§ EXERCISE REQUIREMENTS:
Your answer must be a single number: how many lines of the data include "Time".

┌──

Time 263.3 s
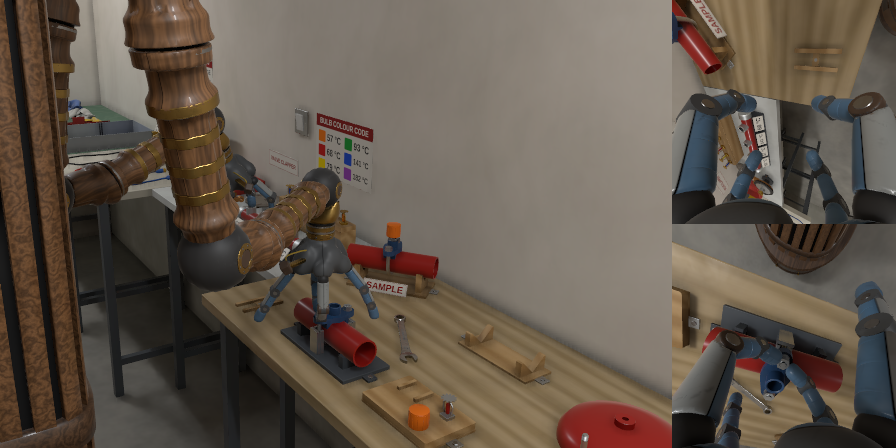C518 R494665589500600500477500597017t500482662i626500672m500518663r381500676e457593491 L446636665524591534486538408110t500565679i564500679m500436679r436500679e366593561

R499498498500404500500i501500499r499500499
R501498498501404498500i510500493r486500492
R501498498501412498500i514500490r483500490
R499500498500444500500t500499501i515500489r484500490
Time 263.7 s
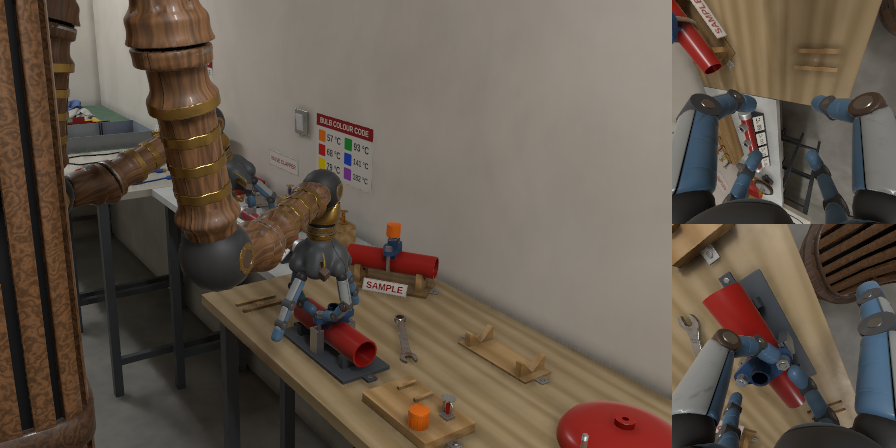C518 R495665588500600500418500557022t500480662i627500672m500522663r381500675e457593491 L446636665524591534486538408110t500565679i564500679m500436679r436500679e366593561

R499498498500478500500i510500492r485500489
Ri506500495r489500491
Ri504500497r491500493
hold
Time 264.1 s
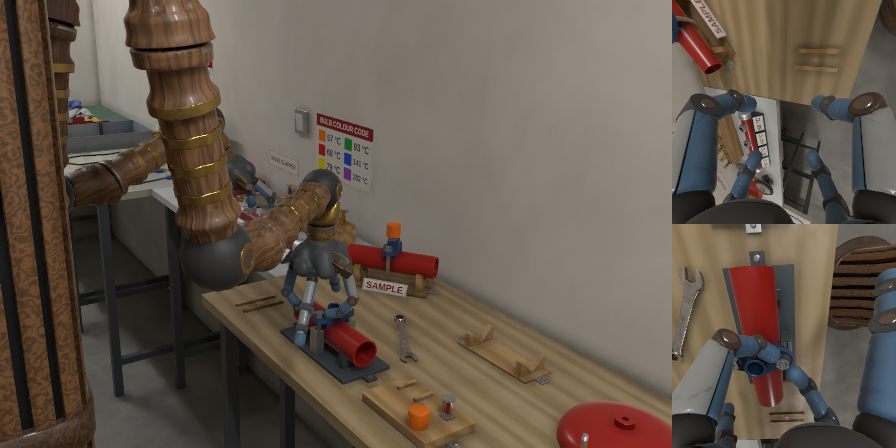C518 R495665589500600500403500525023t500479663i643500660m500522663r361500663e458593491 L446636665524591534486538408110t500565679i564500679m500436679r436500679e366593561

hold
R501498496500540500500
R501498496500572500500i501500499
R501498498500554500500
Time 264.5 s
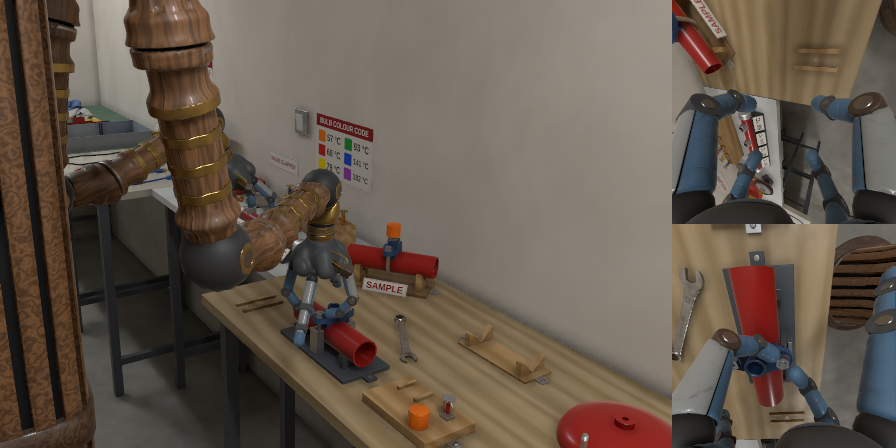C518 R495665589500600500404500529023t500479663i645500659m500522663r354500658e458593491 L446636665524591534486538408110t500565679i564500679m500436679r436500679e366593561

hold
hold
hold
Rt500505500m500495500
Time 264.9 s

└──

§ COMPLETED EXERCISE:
5